Search giants Google and Yahoo have made forays into local search. Last month, Yahoo released SmartView, a tool on Yahoo Maps that gives users access to local information in 55 categories. A week later, Google countered with the beta release of Google Local, a new search engine that returns both commercial and non-commercial local information from yellow pages data providers and Google's index of 4 billion Web pages.

FindWhat has relied on partnerships to expand into local search. It powers the pay-for-performance listings on Verizon's SuperPages.com site, and it recently announced a deal with Thomas Global Register to create an online business-to-business directory service, ThomasB2B.com.

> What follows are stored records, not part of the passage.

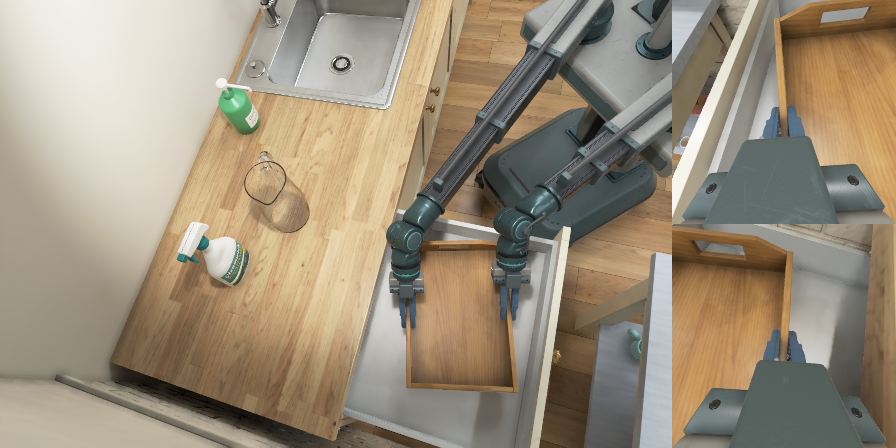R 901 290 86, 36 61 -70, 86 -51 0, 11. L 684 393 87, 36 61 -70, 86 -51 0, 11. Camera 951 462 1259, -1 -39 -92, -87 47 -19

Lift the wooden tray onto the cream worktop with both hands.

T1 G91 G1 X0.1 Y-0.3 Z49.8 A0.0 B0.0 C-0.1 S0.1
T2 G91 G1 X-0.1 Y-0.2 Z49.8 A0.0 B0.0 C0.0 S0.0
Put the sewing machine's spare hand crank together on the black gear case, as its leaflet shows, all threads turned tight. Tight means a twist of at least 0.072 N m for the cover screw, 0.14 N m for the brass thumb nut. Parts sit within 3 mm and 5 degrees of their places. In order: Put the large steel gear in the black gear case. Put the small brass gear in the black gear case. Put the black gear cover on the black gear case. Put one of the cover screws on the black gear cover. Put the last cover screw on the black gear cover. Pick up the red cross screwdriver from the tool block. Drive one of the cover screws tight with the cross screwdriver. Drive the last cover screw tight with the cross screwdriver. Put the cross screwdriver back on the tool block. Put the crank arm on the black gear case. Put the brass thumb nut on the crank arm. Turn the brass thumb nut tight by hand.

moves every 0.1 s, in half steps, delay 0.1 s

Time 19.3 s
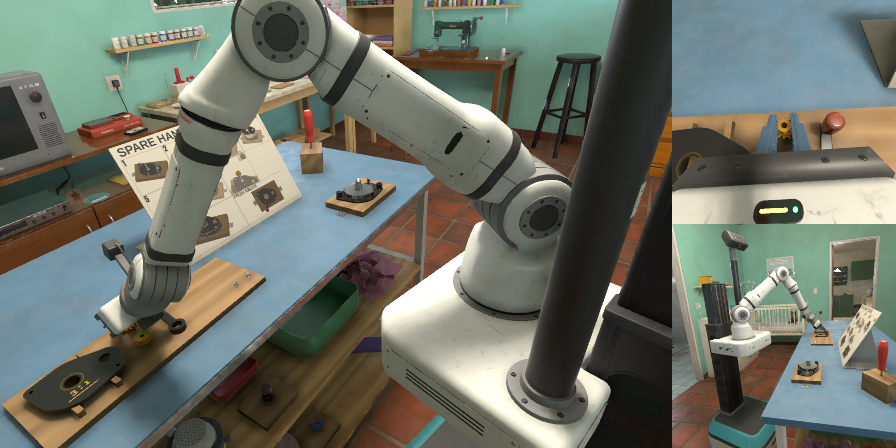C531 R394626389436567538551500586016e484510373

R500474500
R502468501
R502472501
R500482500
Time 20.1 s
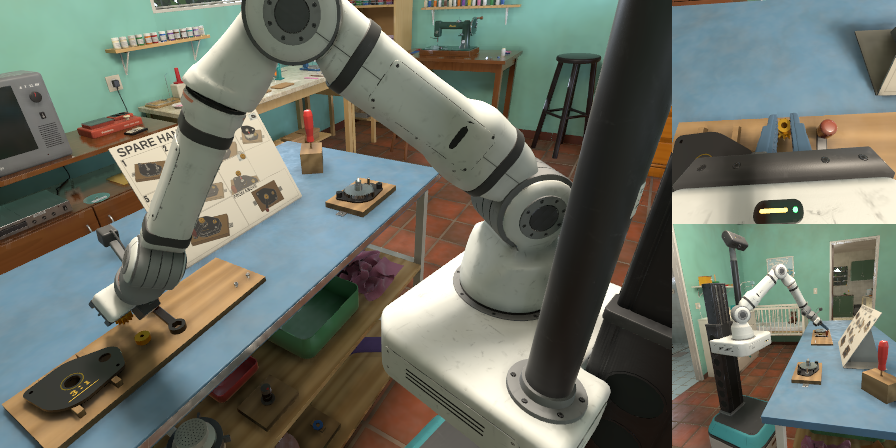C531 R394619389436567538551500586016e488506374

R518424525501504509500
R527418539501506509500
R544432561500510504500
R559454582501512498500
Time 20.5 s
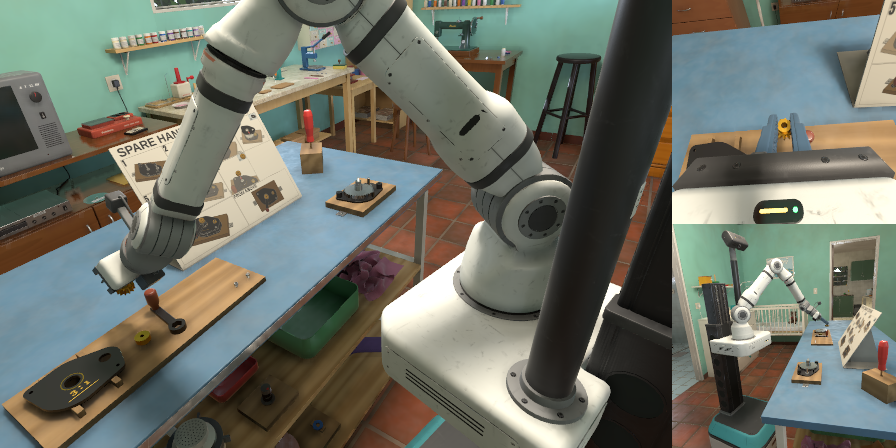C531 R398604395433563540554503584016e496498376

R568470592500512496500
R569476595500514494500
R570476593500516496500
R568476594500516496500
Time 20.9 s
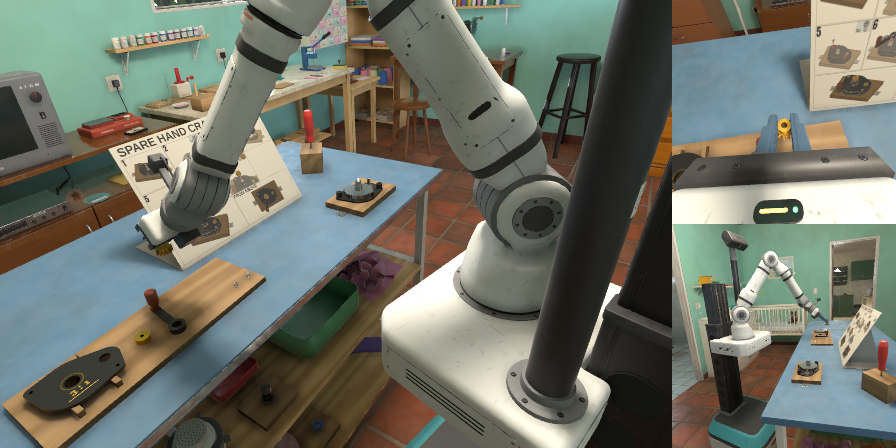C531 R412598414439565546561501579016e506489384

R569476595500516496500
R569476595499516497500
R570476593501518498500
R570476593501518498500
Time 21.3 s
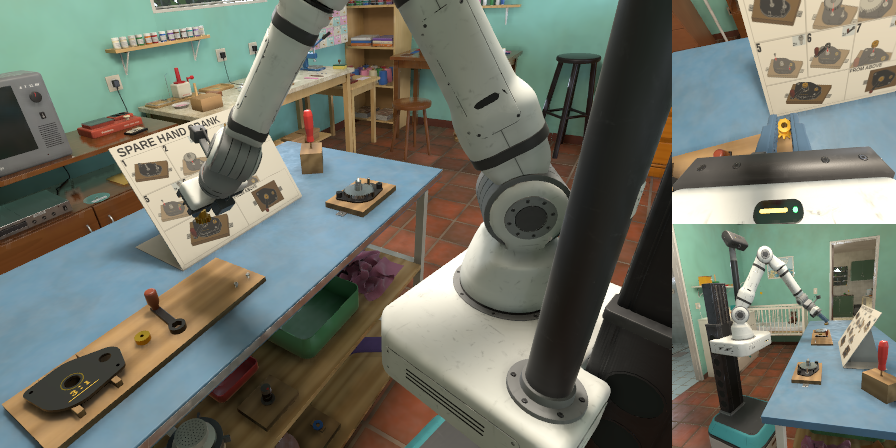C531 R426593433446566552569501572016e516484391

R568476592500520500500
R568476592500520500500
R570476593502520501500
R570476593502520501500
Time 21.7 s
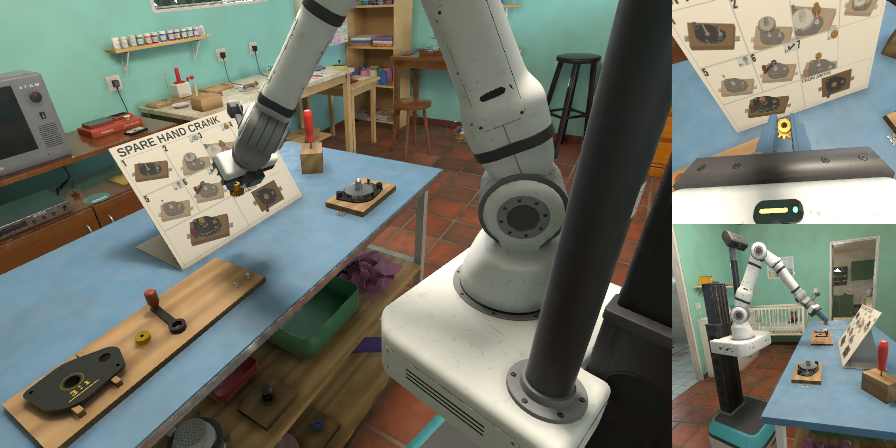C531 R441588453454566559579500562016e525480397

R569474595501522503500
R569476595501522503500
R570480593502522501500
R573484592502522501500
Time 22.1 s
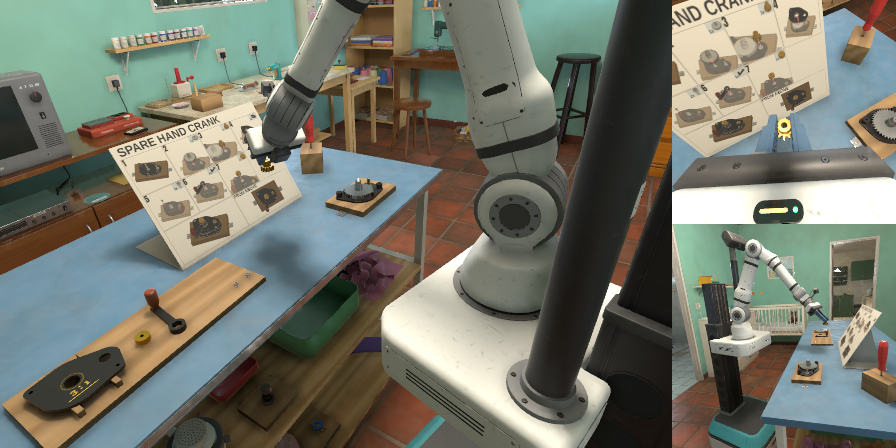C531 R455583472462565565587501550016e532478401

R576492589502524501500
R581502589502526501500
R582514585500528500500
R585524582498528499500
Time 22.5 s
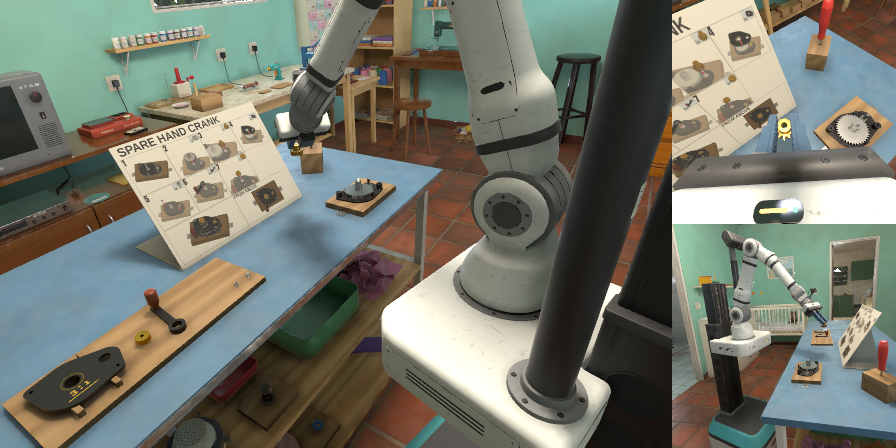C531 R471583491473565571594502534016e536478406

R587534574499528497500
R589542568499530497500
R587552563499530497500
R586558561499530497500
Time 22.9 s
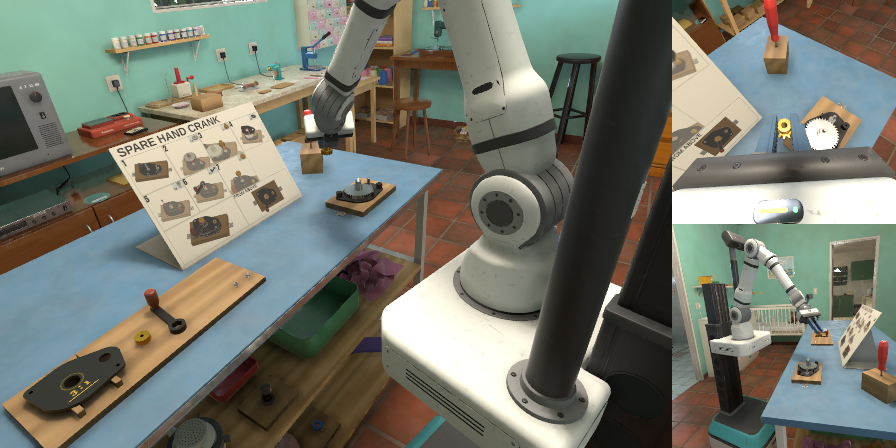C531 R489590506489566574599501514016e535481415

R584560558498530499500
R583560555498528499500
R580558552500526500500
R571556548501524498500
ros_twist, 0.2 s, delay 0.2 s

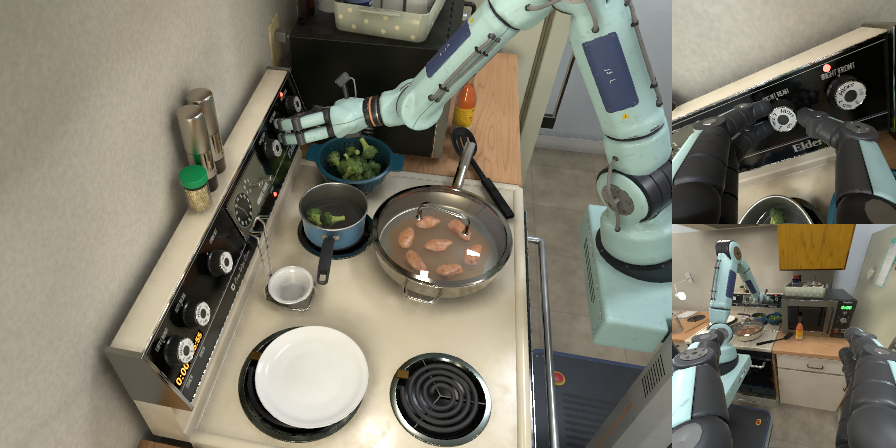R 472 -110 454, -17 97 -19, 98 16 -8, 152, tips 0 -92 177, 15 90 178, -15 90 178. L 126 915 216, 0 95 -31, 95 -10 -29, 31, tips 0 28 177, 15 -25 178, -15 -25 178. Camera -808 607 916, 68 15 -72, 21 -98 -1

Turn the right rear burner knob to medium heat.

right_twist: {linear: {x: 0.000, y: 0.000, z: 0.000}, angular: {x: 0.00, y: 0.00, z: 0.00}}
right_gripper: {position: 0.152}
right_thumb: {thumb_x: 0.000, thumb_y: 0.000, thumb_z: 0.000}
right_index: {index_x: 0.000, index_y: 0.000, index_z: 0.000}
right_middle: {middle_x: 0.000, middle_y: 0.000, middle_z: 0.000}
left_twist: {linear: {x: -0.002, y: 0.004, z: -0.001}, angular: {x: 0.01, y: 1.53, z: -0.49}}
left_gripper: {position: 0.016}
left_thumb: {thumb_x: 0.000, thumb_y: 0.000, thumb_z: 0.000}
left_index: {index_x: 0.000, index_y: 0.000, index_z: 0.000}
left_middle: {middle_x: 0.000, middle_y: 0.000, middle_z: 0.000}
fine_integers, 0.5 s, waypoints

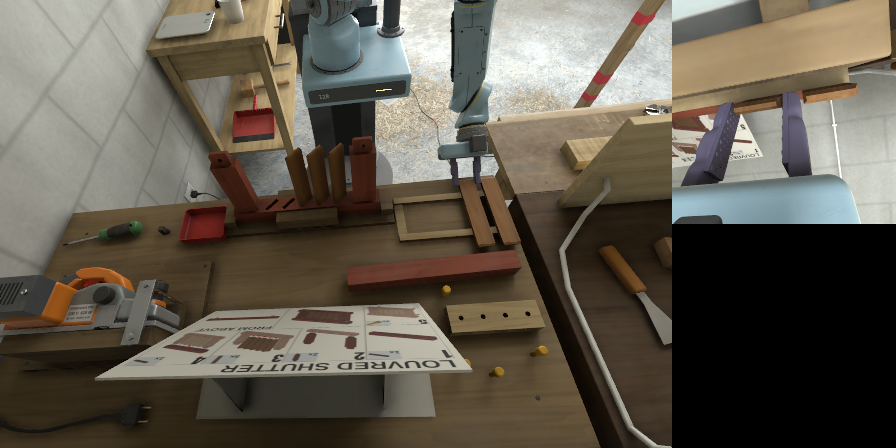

Szatkowski said pay-per-call would be added to ThomasB2B.com. A spokeswoman for SuperPages.com said the site would evaluate the pay-per-call service. SuperPages has a deal with Ingenio competitor eStara to provide advertisers with a click-to-call option that searchers can use to connect with advertisers using Internet telephone services.

In addition, Szatkowski said the service would enable FindWhat's network of hundreds of second-tier search distribution partners to offer local search options.

The Kelsey Group has estimated that the local search market could reach $2.5 billion in 2008, depending on how successful Google and Yahoo are in deploying local search opportunities.

Jupiter Research is more circumspect, forecasting the market will reach $824 million in 2008. Jupiter noted that traditional yellow pages advertisers differ greatly from paid search advertisers. While paid search is dominated by businesses selling online, yellow pages publishers depend on small service firms, often without a Web presence.

“It's a major factor in some of the challenges holding back the ad spending, recognizing that a local search is different than an online search,” said Niki Scevak, a Jupiter analyst. “It's something we do believe could change the game and could lead to that accelerated growth curve.”